When news of Dzhelyal’s arrest broke in early September 2021, people in Crimea who had long stopped posting anything on social media that could possibly be construed as critical of annexation broke their silence. Some posted links to news items, others expressed horror and anger. Dzhelyalova said she and her four children are still surrounded by quiet support but the public outburst of protest did not last. The potential cost of even speaking or writing in Ukrainian language, let alone voicing criticism of the Russian regime, is simply too high. The latest fear is that Crimean men will be mobilised to fight for Russia in Ukraine.
Russia’s annexation of Crimea from Ukraine violates international law and has been condemned by the US, the EU and in numerous UN resolutions, but by 2021 it looked like a fait accompli. Western countries imposed sanctions but otherwise took a position of passive non-recognition, citing the example of the Baltic states that were invaded and remained de facto part of the USSR for fifty years without recognition by most of the world.

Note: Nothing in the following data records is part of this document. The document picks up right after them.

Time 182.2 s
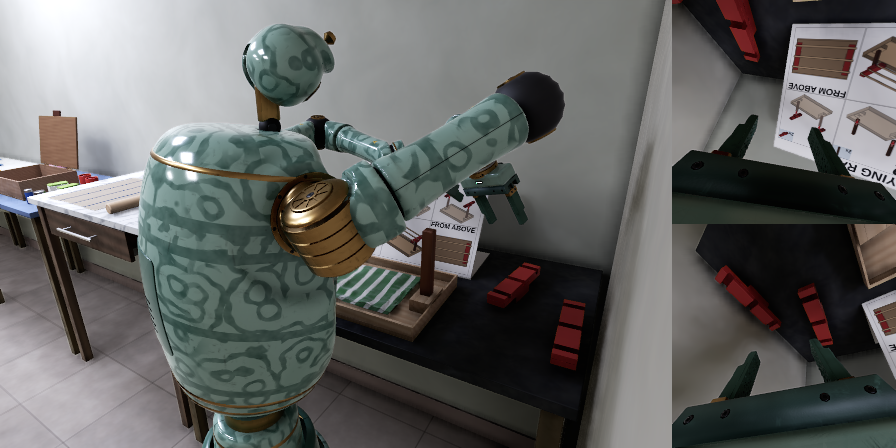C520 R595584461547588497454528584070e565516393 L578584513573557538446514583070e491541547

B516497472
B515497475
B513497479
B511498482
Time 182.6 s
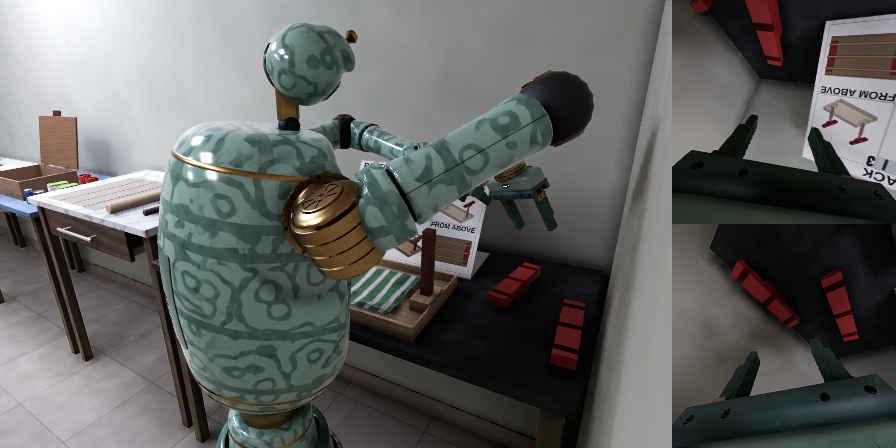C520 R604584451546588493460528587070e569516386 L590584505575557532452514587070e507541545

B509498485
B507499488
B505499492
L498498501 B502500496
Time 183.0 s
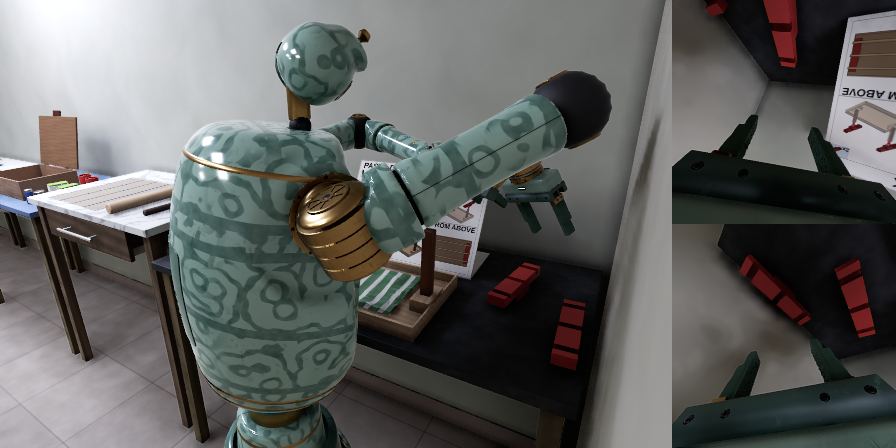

The Crimea Platform was established by Ukraine in 2021 as a major diplomatic initiative to consolidate international condemnation and explore ways of returning the Crimean peninsula to Ukrainian control. Its inaugural session in August 2021 in Kyiv was attended by representatives from 46 countries and international bodies, despite what Chubarov described as intense efforts by Russia to dissuade them. The platform was described as “Russophobic” by Russia’s foreign ministry and dismissed as a show of “unimportant countries and secondary politicians” by its state media.

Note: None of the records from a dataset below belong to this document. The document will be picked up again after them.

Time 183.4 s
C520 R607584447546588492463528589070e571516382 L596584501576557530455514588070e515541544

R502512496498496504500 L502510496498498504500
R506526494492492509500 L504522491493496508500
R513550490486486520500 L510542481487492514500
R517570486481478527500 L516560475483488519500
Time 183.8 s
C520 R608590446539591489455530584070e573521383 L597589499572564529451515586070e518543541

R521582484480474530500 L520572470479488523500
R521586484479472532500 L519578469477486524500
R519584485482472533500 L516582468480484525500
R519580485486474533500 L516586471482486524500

Dzhelyal was among the delegation representing Crimea and its only representative to speak publicly at the forum. A few days after he returned home, he was arrested along with his two neighbours, fellow activists Asan and Aziz Akhtemov. The Akhtemovs were charged with sabotaging a pipeline, Dzhelyal of masterminding the plot. All three were sentenced to lengthy prison terms with little hope of early release. There have been no exchanges of Crimean political prisoners since 2019, when film-maker Oleh Sentsov was released after an intense international campaign.

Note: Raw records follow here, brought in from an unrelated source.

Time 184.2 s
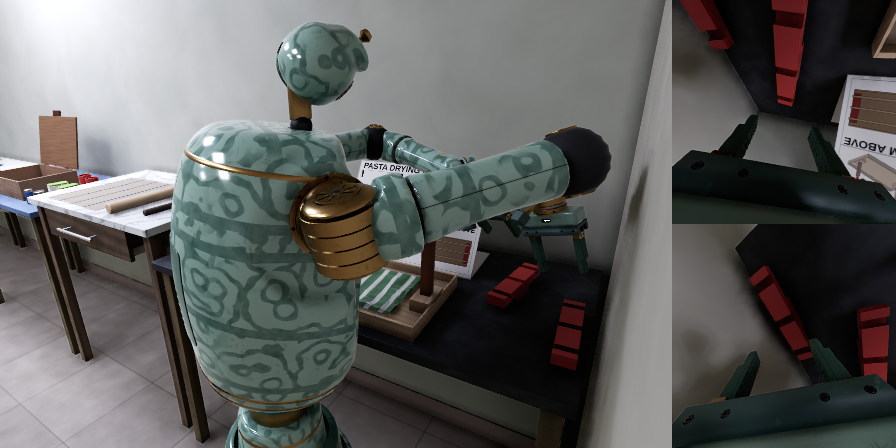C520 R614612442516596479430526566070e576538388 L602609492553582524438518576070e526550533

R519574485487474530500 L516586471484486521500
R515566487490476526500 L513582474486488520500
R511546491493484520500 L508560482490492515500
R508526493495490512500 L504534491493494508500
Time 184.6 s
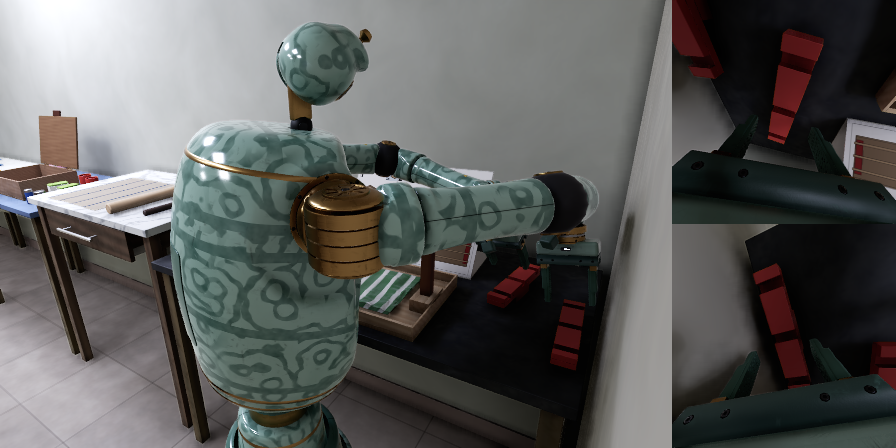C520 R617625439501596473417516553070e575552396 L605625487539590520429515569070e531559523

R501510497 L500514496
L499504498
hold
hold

Dzhelyalova continues to talk about her husband to their children — the two youngest of whom barely remember him — and to the world. She will not give up hope that somehow he will be freed. “Of course we hope it will be soon but how and by what mechanism, what instrument, I just don’t know,” she said. “All I can do is try to make [his case] heard on an international level, and pass on the truth from Crimea.”
The Crimea Platform is working on a strategy for the de-occupation and reintegration of Crimea, which Ukraine insists has to be the end point of its war with Russia. As international pressure on Ukraine to enter negotiations with Russia grows, it is prisoners like Dzhelyal who not only show the human cost of Russia’s occupation of Crimea but question its historical claims to the territory it colonised, said Maria Tomak, a human rights expert now heading the Crimea Platform department at the Mission of the President of Ukraine in Crimea.
“Crimea is often still seen through the prism of Russian imperialism,” she said. “But I see Nariman’s case through the story of his people, who returned from deportation and are now imprisoned, repressed or forced to leave.”